The VIX Ascendant?
Regardless of your political affiliation, almost everyone would agree that President Trump is an industrial strength disruptor. With disruption comes uncertainty, and uncertainty is the lifeblood of implied volatility.
Recently, I came across the Economic Policy Uncertainty Index, which is an index constructed from the volume of newspaper articles mentioning policy-related economic uncertainty, as well as the number of federal tax code provisions set to expire and disagreement among economic forecasters. It’s calculated on a country-specific basis as well as globally. Below are the monthly results for the US and globally:
Other countries display similar results – as of January, economic uncertainty was the highest it’s ever been on a global basis. This would seem to be the perfect environment for the most common fear and anxiety gauge, the VIX. For those requiring a short refresher, the VIX is the CBOE volatility index, and is derived from 30-day put and call options on the S&P 500 Index (SPX).
Last Thursday, the VIX broke the 20 mark for the first time this year (charts below). Just yesterday, the VIX jumped to a high of 24.69 on tariff fears, the highest it’s been since last December. For context, it was only 14.77 as recently as February 14th. In addition, the volatility of the index itself (as measured by the VVIX, the volatility of the volatility) has been increasing as well.
It would seem that the combination of general Trumpian uncertainty and a possible shift away from an AI-dominated market (see below for more on Nvidia) have contributed to a heightened VIX. The “Trump Bump” is officially over, and the effect of many of his administration’s policies, mostly tariffs, on the economy is worrying investors.
Keep in mind that as the market declines, the VIX tends to increase. There are some technical reasons for this, but mostly it is due to the perception that downside price variance is greater than that of the upside. In other words, the downside is scarier than the upside. The inverse relationship between price and volatilty is true for many individual stocks and commodities as well.
One important note about the VIX – it’s frustratingly sticky to the upside, and once elevated, it tends to revert to the area from which it came. Like many other markets, it requires new or amplifying news to remain inflated; otherwise, it tends to drift lower. The message for those looking to profit from a VIX spike: don’t wear out your welcome.
Nvidia: Here We Go Again!
Yes, I’ve written about Nvidia vol crush a million times, but it’s something that all traders and investors should be familiar with, namely that you don’t have to be a great price forecaster to make money on options. There is another game in town.

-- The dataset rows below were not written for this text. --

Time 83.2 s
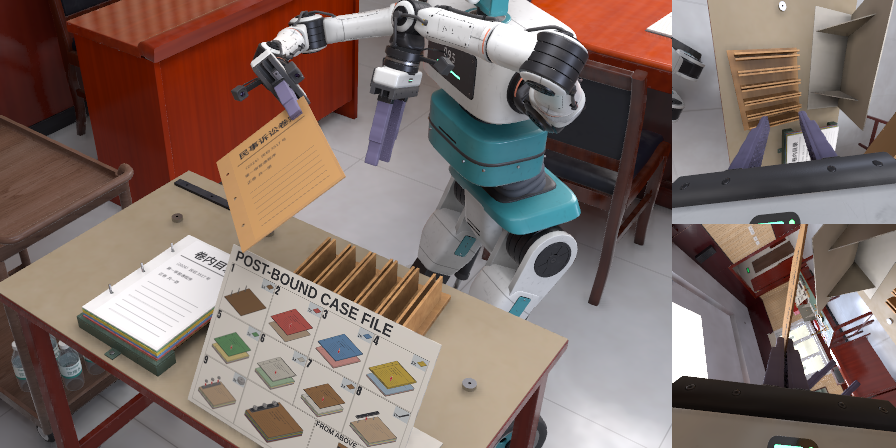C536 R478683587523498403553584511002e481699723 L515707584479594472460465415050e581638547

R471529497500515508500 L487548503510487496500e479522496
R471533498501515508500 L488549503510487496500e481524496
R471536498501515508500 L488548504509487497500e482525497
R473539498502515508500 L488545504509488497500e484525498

Last Wednesday, Nvidia announced earnings after the bell. As usual, they exceeded expectations, spectacularly so, with revenue up 78% and EPS up 84% year over year. For almost every company out there, such news would be greeted with cheers, streamers, and party hats. But, this isn’t just any company, it’s Nvidia, and those rules don’t apply anymore. As I explained last blog, spectacular results are old news for Nvidia, and the market has come to expect, and even ignore, them. Rather, the market is now looking for reasons to doubt the “Nvidia AI Dominance” narrative. Hence, NVDA’s 17.5% decline year-to-date and it’s almost 8.5% plunge after its latest earnings announcement. Fundamentals change, and it’s important to know what’s in, and more importantly, what’s out.

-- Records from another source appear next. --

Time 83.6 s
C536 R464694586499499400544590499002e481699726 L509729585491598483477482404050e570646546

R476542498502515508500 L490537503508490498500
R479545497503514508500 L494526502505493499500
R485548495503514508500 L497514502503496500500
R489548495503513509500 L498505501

Regardless of how the market feels about NVDA, vol crush is still alive and well. As you can see below, NVDA implied volatilty last Wednesday, the day of its earnings announcement, was running 63.1%. As of Friday’s close, it was down to 54.2%, a decrease of almost 9 vol points.
I reviewed Nvidia earnings announcements going back to February 2015, all 42 of them. In all but one case, NVDA implied volatility decreased the day after the announcement by an average of 10.4 percentage points. You don’t see that amount of one-day vol movement all that often, much less 97.6% of the time.